Je me versais à boire, et je regagnais le cercle des fêtards. On chantait, on braillait, on fumait pas mal aussi, il a fallu aérer, je suis resté un moment à la fenêtre, surpris par la douceur de la nuit, j’ai songé aux flics chargés de nous protéger, est-ce qu’on les avait privés de réveillon ? À tout hasard, j’ai levé mon verre en direction de l’immeuble d’en face, mais quand même je me suis penché pour voir s’il y avait de la lumière chez Maurice. Non, ses fenêtres étaient obscures. Brusquement j’ai eu le vertige, je me suis senti basculer en avant, j’ai hurlé, quelqu’un m’a ceinturé, ramené dans le salon, c’était Constant, Ben alors ? a dit Carmen en écartant de sa bouche une tartine moitié foie gras moitié œufs de lump, on tient plus debout ? Ce n’est plus dix, mais vingt ans qu’elle avait pris. Je ne la reconnaissais plus. Aujourd’hui, j’ai pour elle une pensée toute spéciale. Pour elle, et... et le téléphone a sonné.

On a regardé nos montres. Il était minuit moins le quart. Trop tôt pour des vœux.

Annette était la plus proche de l’entrée, mais, à cause d’une récente expérience, elle s’est figée. Carmen hésitait, Paula et nos copains plus encore, j’ai lu dans les yeux de ma mère qu’elle pensait comme moi à mon père et doutait comme moi qu’il eût osé l’affronter.
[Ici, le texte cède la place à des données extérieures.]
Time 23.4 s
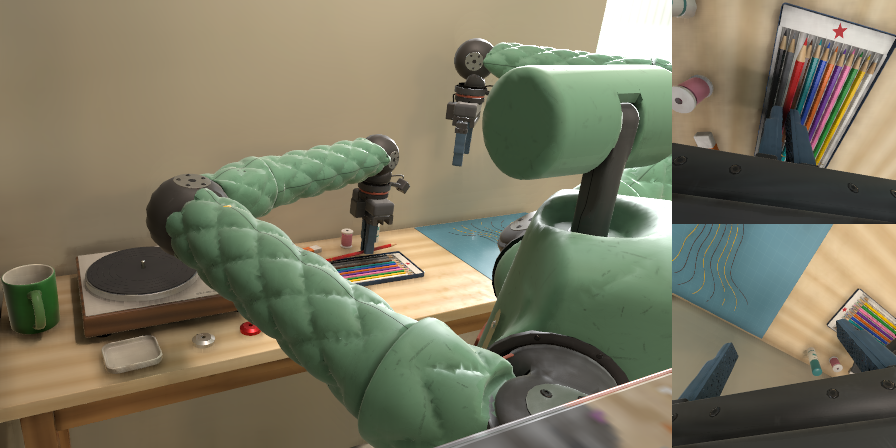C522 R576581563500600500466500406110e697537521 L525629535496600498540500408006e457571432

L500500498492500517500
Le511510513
« Eh ben mais répondez ! » elle a lancé. Je me suis dévoué.

« Si c’est le voisin, passe-le moi, il trouvera à qui parler ! » elle a ajouté, tandis que Félix pronostiquait une erreur : un soir de réveillon, on devait battre des records.

J’ai décroché. Tout le monde dans le salon s’est tu.
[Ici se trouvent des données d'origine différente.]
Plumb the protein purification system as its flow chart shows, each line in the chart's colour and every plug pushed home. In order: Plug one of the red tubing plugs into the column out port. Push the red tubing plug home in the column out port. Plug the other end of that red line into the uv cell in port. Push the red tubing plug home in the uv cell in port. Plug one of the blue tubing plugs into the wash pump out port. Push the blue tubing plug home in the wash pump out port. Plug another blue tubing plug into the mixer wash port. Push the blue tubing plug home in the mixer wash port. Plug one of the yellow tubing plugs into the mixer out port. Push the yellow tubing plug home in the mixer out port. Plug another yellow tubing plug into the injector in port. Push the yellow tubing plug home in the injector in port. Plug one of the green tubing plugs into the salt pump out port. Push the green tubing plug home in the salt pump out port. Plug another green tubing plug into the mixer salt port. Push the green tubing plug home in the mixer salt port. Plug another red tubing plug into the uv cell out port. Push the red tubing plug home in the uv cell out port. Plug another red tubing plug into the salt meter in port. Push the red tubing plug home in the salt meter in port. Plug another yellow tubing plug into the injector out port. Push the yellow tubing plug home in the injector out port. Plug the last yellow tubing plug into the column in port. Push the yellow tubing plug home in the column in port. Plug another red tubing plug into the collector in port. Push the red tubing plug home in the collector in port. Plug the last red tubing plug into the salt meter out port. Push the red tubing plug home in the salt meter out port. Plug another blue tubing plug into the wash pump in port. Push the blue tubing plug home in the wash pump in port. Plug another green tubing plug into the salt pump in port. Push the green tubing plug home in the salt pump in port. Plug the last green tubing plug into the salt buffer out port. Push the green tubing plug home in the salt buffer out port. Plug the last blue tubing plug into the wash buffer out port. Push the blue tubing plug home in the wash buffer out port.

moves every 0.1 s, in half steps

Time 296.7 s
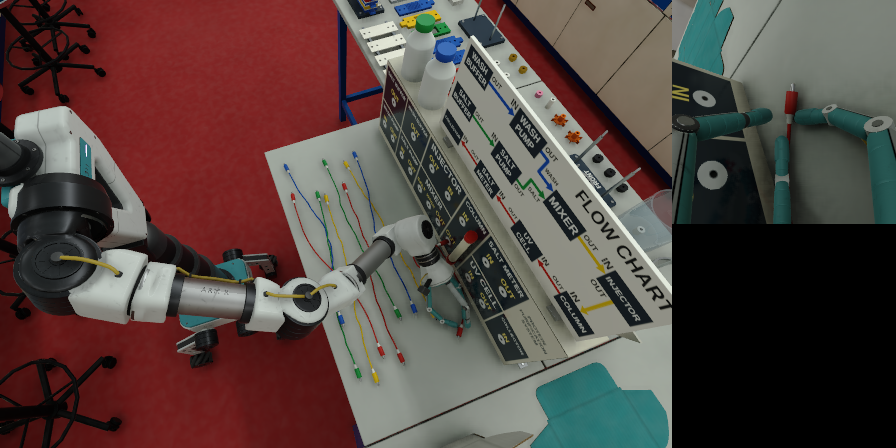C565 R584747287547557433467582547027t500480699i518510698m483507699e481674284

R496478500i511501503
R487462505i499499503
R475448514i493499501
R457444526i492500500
D’abord je n’ai rien entendu, puis quelque chose comme un souffle m’est parvenu, on aurait dit que la personne qui appelait téléphonait d’une cabine en plein vent et qu’au bout de quelques secondes elle avait lâché le combiné, le laissant se balancer au bout du fil.

Las de multiplier en vain les « Allô ? », je me suis tourné vers les autres pour les consulter sur l’utilité d’attendre.

« Raccroche, va », a crié ma mère. « Si c’est important il rappellera.

– Il ou elle », j’ai dit en m’exécutant.

Quelques minutes plus tard un pop ! retentissant, tout aussi exemplaire et non moins éclaboussant que les précédents, saluait l’avènement de la nouvelle année. On s’est embrassés avec effusion. Il m’a semblé que Carmen s’attardait entre mes bras. T’es contente ? j’ai demandé sans bien comprendre le sens de ma question. Et toi ? elle a fait.

Puis elle a couru se jeter au cou de Félix.